Ali tem um menino que dorme, mas tem gente que não vê.

Já é uma cena que se adaptou a rotina.

Todo dia ele está ali e eu me pergunto: como tem gente que não vê?

Faça sol ou faça chuva, calor ou frio, ele continua ali, com olhar perdido e perdido…

Cada vez que passo, meu coração fica triste, uma dor dilacerante me corta a alma…

É insuportável passar por ele e não fazer nada, a falta de ação me mata…

Sinto-me impotente e este sentimento se multiplica quando penso que há muitos meninos como ele em todo lugar…

E continuo a me perguntar: como tem gente que não vê?

Seu nome é Bruno, é pintor, quer se casar, mas não sabe dizer porque está sem lar…

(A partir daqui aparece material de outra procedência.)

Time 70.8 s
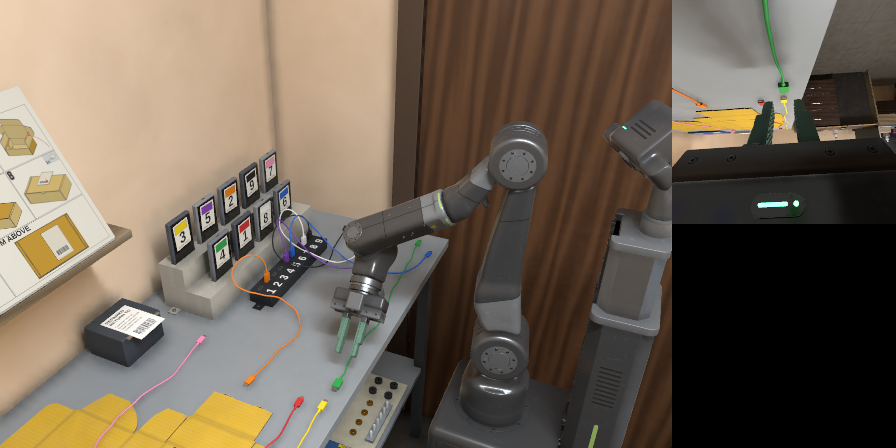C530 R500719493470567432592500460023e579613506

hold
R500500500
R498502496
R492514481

Chorei por ele, por mim e pelas pessoas que sofrem…

Chorei pelo abandono e solidão que senti…

Chorei pelo mundo que está doente…

Chorei pelas pessoas que não se importam com outras pessoas…

Mais uma vez fiquei diante da certeza de minha escolha…

Há muito que fazer…Ele tem fome…muitas pessoas tem fome, de alimento, de carinho, de amor…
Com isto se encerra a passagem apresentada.